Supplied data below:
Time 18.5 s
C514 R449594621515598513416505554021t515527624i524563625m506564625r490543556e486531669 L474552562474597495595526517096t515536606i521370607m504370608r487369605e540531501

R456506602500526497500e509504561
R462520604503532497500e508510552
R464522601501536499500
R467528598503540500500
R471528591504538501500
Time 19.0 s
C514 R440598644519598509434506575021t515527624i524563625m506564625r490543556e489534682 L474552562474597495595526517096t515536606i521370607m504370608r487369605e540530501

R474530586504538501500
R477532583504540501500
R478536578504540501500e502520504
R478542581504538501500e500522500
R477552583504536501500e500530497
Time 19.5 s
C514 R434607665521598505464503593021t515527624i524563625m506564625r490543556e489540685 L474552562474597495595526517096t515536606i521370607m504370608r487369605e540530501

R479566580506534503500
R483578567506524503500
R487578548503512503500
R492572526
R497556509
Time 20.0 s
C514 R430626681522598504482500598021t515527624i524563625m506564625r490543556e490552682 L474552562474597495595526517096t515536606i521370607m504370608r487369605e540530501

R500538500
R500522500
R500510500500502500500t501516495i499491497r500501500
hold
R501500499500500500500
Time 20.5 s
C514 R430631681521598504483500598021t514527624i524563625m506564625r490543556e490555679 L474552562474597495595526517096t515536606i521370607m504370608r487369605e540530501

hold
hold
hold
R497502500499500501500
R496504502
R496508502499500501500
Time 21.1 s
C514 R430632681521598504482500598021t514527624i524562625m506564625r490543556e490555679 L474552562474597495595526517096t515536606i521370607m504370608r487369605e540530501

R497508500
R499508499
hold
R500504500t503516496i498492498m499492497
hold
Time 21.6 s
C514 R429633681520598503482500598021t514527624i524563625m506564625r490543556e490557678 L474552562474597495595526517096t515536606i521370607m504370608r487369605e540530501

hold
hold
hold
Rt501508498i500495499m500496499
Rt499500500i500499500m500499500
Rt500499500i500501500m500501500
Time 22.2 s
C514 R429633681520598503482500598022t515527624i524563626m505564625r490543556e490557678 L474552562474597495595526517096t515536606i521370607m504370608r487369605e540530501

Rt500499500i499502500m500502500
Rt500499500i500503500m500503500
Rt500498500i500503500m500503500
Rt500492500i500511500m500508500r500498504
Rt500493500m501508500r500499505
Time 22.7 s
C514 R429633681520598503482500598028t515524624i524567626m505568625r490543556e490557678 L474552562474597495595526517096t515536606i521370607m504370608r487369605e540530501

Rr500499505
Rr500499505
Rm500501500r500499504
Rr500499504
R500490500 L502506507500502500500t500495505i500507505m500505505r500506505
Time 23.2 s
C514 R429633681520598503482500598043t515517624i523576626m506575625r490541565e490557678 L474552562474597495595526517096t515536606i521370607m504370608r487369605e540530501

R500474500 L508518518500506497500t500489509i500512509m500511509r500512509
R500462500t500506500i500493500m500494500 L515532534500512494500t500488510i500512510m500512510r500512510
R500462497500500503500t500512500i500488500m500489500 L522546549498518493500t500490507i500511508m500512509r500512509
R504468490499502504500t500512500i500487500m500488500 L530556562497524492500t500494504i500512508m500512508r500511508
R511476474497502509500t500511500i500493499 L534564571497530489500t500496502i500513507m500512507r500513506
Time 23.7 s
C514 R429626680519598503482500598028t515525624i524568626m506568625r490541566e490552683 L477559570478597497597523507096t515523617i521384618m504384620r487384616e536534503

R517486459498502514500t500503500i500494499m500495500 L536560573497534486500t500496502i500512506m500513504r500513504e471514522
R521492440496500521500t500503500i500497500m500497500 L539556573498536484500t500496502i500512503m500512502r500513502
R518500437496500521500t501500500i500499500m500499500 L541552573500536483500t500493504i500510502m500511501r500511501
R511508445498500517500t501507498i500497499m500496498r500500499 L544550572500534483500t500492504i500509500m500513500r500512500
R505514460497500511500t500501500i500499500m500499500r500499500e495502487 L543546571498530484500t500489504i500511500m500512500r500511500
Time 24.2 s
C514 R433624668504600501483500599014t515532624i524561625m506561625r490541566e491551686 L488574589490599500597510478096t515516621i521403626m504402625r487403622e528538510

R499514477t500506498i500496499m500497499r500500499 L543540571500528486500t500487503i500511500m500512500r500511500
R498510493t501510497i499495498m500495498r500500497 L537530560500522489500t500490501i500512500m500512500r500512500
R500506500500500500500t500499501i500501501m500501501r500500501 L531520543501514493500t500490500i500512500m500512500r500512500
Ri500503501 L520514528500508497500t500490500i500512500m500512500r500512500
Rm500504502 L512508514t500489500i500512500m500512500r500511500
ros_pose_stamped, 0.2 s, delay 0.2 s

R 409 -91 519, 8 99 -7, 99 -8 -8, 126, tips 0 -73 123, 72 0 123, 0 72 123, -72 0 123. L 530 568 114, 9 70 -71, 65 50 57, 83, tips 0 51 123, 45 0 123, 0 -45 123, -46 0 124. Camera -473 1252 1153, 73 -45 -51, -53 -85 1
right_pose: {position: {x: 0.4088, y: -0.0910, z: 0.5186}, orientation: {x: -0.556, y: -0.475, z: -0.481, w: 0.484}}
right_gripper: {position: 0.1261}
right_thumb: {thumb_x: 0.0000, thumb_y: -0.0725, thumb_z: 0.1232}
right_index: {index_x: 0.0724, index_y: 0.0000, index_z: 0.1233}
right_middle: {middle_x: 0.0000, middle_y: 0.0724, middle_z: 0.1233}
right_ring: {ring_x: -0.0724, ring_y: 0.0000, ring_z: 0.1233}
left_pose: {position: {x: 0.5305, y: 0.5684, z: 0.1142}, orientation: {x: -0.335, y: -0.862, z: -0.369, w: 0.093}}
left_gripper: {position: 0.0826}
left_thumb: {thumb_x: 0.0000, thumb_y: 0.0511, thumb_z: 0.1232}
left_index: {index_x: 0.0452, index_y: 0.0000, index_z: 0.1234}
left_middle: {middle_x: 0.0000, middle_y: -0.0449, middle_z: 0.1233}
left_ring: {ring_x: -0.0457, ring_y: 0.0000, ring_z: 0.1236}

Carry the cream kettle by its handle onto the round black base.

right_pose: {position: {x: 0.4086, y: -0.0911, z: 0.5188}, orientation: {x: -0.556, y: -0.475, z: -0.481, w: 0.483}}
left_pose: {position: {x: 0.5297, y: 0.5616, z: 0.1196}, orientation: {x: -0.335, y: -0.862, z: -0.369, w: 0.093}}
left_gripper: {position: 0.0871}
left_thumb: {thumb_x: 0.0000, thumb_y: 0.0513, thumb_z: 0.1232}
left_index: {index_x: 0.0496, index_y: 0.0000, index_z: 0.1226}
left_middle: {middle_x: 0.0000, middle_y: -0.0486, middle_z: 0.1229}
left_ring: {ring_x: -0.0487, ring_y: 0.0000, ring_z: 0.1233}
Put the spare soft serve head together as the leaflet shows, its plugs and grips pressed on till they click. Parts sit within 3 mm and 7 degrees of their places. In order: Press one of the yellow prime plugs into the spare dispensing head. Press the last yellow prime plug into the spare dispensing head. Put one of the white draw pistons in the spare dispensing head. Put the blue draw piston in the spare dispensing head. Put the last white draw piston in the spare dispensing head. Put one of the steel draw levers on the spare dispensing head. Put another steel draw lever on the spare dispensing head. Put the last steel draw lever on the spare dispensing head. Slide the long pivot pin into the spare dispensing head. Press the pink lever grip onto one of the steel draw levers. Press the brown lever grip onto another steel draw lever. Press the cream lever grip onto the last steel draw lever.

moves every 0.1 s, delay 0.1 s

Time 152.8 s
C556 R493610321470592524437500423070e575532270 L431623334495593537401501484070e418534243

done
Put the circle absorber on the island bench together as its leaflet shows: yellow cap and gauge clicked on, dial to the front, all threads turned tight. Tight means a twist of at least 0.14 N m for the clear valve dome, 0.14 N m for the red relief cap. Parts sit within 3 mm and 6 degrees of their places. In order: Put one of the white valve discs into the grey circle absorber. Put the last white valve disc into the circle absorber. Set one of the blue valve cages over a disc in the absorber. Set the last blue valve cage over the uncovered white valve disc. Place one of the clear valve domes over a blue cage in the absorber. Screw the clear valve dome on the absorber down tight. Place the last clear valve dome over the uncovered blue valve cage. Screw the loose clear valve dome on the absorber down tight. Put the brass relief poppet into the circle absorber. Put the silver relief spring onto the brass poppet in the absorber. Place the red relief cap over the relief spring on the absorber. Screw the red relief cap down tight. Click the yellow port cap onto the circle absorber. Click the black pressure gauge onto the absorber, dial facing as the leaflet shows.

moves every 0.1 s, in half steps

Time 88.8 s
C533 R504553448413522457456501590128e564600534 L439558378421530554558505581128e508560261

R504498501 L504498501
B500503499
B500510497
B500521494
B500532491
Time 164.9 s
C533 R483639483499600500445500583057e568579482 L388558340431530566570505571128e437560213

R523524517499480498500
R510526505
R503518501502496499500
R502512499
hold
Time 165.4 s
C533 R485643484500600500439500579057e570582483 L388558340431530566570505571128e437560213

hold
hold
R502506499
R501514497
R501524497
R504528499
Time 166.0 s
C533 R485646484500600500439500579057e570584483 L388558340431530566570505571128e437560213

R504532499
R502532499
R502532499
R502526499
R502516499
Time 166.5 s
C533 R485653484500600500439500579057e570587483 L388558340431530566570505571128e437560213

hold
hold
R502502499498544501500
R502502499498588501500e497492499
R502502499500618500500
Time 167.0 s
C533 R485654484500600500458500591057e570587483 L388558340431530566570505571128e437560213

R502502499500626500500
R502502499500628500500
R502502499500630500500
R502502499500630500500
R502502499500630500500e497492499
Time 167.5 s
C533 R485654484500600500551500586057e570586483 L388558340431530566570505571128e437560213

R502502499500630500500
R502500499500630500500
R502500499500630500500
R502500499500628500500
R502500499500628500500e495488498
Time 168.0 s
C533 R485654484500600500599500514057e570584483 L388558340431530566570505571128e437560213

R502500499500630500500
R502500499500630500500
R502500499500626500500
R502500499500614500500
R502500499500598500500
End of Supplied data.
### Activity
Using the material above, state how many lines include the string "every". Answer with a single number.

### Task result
2